By combining all the suspicious four data sets provided by insider we might detect people who mostly communicate and also changing settings of Nodes Ranking by size to Degree, In-Degree and Out-Degree we can see which people mostly getting calls, emails, invitations and which people sending the most respectively. Layout for network used in this case is Frutcherman Reingold layout. By hovering on the images we can see the details.




By using Filter feature we might find out by which exact communication type individuals connected to each other. To find out which employees making suspicious purchases we will use Filter -> Attributes -> Partition -> c-type(Edge)


Merging the suspicious data set with large dataset

By applying the same methods for creating node and edge data set I have merged suspicious Source and Destination IDs with 4 larger data sets and concatenated them for further analysis of the suspicious group interrelations with other people from the large dataset. Individuals names previously recognized as suspicious when dumping into the big dataset have been changed to “Label_Ins” which means insider provided individual. Therefore, I have 1640 Nodes and 1816 Edges in Gephi. By changing the Layout to Force Atlas 2 we are getting nicer representation for our network, however by applying Modularity measure under Statistics Tab we will disintegrate our graph into clusters such called “Mafias”. Ezgif.com-optimize.gif
To get better decomposition into the communities I tick Randomize. Modularity makes sense if it is greater than 0.4. In our case Modularity = 0.588 and we have 6 communities. Layout of the network graph was changed to ForceAtlas2 and scaling was adjusted to 7.

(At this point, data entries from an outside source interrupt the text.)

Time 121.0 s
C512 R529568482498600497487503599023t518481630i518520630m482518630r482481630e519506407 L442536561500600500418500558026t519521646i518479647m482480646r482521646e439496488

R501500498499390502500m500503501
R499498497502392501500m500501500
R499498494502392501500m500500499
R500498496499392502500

Modularity white background.png



Showing only by degree might be not enough, therefore we are applying some statistics measures to identify betweenness centrality, closeness centrality and eigenvector centrality. From betweenness we can detect people who act as a bridge between other people in a network. I have changed the size and filtered out the nodes to see clearly people who has higher betweenness. Next, we will measure the Closeness Centrality which shows individuals who can influence the entire network most quickly. We filter out people with highest Centrality measure. And finally to find out the people who can have an influence not only over the people that they are connected but to the whole network we may calculate the Eigenvector Centrality.


From modularity above it is obvious that some people in between the clusters and by hovering on that nodes we find out some individuals that connect ‘bosses’ of that clusters. To remove people who only communicate once I will create a filter where the Degree measure is greater than one and take only people who communicated at least two times and subsequently I will remove people from each cluster that communicate only with their boss that might not be considered as suspicious individuals. After removing individuals who only communicates with only their boss in the specific community I left with 59 nodes and 228 edges, where 19 nodes was recognized by the insider as suspicious and there are the bosses of big and small communities, however, 40 people also are related to previously identified suspicious people because they play the bridge role between the bosses of several communities.

Methodology for Question 3

By assigning the betweenness value to the color of nodes which will show who is the bridge between the individuals in the network and closeness value to the size of nodes which will demonstrate which individuals may reach the whole network more quickly, I am going to construct the organizational structure of the group defined in the 2nd question.


To construct and make the organizational structure easily understandable I am using Dual Circle Layout and in parameters of the layout changing order nodes by Closeness Centrality.


To demonstrate the group composition change by the connection type, I am going to use Filter by c-type and show separately all the connections. To better demonstrate the connections between individuals I have applied Yifan Hu layout.



To show the group interactions over time I Filtered from Attributes -> Partition -> Year to catch exact years and added Month into the Year`s filter to drill down and see in which months there were higher communication intensity.